Figure2.15 Retrieval performance of LS from Google search [11]
Figure2.16 Retrieval performance of LS from MSN live search [11]
In the
summarization, Wang concluded that DF was the best method for uniquely
identifying the desired documents; TF was easy to compute and did not need to
be updated unless documents were modified; TFIDF and the hybrid method
combining TFIDF and DF were good candidates for extracting the desired
documents [11]. By computing the average cosine similarity values of
top 10 returned pages with the desired page, WordRank based methods such as
WordRank3DF2 are best for retrieving highly relevant documents [11].
Word-rank is one
implementation of weighted graph ranking algorithm including undirected
weighted (on edges) graph and directed weighted (on edges) graph when a single
word/term is considered as a vertex and all content is a graph. A window size
parameter ‘w’ is introduced for
implementing connection among vertices. In undirected weighted graph, each word
has connection with other words only in the window size distance, including previous
w words and following w words. In directed weighted graph,
each word has connection with the following words only in the window size
distance. Take Figure2.14 as an example and set window size to 2, ‘packing’

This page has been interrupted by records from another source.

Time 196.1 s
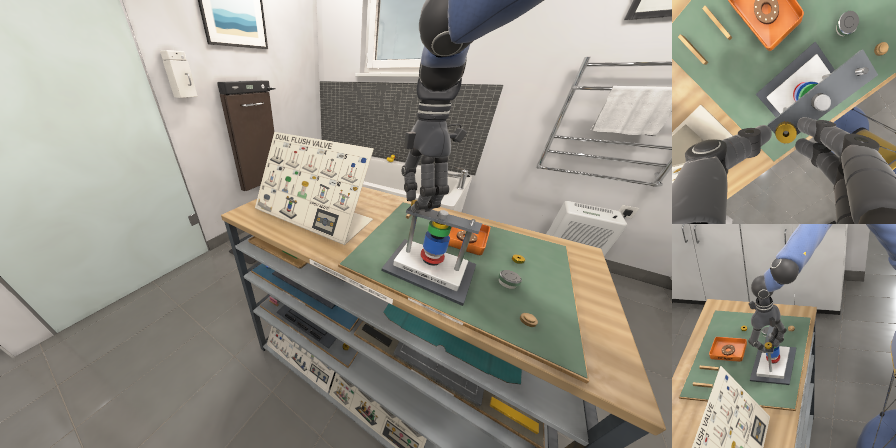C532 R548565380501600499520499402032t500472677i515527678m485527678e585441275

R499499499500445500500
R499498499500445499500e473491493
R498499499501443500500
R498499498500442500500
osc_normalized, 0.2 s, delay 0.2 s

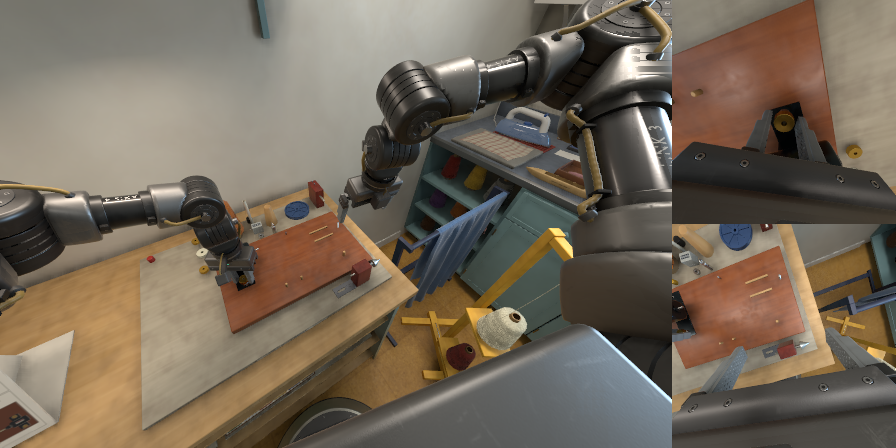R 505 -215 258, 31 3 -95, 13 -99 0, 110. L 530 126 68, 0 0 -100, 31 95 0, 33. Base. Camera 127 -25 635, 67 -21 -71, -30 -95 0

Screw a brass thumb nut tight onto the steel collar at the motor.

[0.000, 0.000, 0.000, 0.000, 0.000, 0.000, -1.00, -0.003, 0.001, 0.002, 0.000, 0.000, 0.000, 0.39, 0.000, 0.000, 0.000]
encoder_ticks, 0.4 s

has connections with ‘ferocious’, ‘storm’, ‘freezing’ and ‘rain’ in undirected
weighted graph, while it only has connections with ‘freezing’ and ‘rain’ in
directed weighted graph. The score associated with each vertex is set to an
initial value of 1 and ranking algorithm, 2-6 for undirected weighted graph and 2-7 for directed weighted graph, is run on graph repeatedly
until it converges – usually for 20-30 iterations, at a threshold of 0.0001 [9].
Figure2.14
The expected end
result for this application is a set of words or phrases that are
representative for a natural language text. The terms to be ranked are
therefore sequences of one or more lexical units extracted from text, and these
represent the vertices that are added to the text graph. If more than 1 term
happened to be neighbors, they can be connected as a key phrase. Thus, the
language consistency in the content is preserved. Rada and Paul in their paper “TextRank:
Bring Order into Texts” gave a clear view of this passage “Compatibility of
systems of linear constraints over the set of natural numbers. Criteria of
compatibility of a system of linear Diophantine equations, strict inequations,
and nonstrict inequations are considered. Upper bounds for components of a
minimal set of solutions and algorithms of construction of minimal generating
sets of solutions for all types of systems are given. These criteria and the
corresponding algorithms for constructing a minimal supporting set of solutions
can be used in solving all the considered types systems and systems of mixed
types.” and extracted the following terms as results: “linear constraints”, “linear
Diophantine equations”, “natural
numbers”, “nonstrict inequations”,
“strict inequations” and “uper bounds” [9].